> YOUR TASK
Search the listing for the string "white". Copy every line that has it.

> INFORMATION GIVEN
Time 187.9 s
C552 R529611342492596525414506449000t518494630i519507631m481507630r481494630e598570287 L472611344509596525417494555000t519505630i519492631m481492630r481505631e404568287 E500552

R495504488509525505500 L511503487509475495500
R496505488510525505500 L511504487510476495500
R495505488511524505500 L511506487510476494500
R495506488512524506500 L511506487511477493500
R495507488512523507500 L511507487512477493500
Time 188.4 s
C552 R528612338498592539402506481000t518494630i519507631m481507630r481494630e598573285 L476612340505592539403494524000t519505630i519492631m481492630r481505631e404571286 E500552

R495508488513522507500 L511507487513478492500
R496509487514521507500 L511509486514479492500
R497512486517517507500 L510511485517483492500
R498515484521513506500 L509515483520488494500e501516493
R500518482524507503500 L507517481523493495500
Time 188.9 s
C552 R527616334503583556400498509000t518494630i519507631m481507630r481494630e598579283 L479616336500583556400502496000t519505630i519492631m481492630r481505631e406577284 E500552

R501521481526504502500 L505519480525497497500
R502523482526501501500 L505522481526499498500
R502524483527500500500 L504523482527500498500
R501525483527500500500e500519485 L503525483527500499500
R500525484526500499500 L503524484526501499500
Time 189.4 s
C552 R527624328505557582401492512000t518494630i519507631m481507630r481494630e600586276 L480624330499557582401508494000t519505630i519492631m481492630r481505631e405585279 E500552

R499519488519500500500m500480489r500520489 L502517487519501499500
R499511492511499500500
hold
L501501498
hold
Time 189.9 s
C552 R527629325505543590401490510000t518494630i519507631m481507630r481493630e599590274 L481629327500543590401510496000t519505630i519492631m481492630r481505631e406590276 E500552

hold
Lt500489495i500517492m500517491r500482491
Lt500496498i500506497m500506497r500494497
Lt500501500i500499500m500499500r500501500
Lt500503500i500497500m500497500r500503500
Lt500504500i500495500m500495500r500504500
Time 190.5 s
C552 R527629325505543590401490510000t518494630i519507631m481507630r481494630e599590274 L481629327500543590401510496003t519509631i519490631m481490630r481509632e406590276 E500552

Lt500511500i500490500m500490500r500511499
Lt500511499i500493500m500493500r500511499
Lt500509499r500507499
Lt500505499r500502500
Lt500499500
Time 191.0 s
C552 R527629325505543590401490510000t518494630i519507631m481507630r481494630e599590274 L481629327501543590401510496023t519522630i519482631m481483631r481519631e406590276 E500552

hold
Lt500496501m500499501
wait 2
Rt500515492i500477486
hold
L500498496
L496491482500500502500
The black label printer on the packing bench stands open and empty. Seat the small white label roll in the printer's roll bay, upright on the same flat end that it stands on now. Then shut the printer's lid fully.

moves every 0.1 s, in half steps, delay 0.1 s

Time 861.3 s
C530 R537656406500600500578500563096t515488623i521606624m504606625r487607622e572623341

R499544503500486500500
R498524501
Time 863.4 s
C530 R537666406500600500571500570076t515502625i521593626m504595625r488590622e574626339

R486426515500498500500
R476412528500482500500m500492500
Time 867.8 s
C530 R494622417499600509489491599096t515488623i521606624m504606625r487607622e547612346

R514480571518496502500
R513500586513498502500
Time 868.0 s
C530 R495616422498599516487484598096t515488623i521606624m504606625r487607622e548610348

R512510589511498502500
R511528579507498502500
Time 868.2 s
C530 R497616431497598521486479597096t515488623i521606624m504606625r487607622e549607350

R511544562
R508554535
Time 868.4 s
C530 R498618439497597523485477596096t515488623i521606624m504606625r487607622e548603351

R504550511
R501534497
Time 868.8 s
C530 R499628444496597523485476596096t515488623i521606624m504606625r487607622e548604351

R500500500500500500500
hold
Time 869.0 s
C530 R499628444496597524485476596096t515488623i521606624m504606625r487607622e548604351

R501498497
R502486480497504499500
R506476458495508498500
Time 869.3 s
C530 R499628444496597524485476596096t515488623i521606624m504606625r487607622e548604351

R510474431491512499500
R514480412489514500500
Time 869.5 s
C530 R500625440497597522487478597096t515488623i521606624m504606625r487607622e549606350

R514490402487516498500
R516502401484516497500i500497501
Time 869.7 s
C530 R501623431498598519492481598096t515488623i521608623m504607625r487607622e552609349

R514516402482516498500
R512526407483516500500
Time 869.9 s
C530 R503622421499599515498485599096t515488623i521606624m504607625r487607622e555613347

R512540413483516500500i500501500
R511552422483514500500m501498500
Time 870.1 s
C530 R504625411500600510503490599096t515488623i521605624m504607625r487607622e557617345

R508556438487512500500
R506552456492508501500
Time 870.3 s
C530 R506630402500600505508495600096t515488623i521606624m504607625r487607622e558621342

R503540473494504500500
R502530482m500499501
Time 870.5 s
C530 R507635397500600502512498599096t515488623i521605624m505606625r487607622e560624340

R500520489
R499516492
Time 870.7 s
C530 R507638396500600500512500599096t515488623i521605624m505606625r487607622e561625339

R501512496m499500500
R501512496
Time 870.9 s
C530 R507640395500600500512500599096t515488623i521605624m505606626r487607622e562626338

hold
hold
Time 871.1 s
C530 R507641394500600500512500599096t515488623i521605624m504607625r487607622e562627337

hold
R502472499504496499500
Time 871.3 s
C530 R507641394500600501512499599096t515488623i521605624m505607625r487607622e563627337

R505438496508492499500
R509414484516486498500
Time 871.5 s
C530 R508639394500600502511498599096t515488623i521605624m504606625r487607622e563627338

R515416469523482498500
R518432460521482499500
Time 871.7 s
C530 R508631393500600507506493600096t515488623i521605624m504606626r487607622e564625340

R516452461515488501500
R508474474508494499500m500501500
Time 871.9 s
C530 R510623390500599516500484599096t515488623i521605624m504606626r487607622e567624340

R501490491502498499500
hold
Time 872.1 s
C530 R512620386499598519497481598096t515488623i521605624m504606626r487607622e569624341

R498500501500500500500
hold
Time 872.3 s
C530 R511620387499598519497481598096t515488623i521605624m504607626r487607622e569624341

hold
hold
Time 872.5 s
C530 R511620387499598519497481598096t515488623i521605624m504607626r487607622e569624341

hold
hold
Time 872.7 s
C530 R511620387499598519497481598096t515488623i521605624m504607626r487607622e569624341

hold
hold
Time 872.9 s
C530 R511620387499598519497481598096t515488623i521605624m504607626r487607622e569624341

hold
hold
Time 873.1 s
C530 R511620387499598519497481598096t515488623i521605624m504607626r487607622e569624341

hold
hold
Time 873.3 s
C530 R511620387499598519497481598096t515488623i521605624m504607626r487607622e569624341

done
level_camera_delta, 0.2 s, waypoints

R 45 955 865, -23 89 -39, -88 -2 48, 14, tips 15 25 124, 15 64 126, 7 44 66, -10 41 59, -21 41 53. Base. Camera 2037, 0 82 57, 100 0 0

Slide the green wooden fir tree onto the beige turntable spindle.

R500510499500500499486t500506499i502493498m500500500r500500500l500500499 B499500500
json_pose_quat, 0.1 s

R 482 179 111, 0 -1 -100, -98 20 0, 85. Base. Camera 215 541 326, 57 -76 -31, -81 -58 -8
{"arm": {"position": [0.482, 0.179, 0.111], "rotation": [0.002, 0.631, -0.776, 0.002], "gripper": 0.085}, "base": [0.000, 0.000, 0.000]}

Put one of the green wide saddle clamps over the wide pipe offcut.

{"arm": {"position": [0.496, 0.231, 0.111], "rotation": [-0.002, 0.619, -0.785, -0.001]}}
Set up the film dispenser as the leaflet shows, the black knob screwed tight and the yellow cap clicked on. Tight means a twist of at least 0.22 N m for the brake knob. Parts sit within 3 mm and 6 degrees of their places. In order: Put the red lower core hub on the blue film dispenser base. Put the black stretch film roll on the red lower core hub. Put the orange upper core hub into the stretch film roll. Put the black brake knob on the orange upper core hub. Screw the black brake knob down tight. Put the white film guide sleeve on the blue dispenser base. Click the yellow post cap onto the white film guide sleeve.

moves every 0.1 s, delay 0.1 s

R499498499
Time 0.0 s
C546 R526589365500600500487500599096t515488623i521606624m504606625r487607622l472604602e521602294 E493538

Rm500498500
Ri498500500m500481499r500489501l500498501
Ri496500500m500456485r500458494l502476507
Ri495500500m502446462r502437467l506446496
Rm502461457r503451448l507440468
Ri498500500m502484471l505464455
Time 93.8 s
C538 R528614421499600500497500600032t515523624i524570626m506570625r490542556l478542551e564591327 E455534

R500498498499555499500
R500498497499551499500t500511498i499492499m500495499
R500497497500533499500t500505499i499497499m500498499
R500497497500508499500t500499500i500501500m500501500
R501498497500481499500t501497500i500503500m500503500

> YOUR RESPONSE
The black label printer on the packing bench stands open and empty. Seat the small white label roll in the printer's roll bay, upright on the same flat end that it stands on now. Then shut the printer's lid fully.
Set up the film dispenser as the leaflet shows, the black knob screwed tight and the yellow cap clicked on. Tight means a twist of at least 0.22 N m for the brake knob. Parts sit within 3 mm and 6 degrees of their places. In order: Put the red lower core hub on the blue film dispenser base. Put the black stretch film roll on the red lower core hub. Put the orange upper core hub into the stretch film roll. Put the black brake knob on the orange upper core hub. Screw the black brake knob down tight. Put the white film guide sleeve on the blue dispenser base. Click the yellow post cap onto the white film guide sleeve.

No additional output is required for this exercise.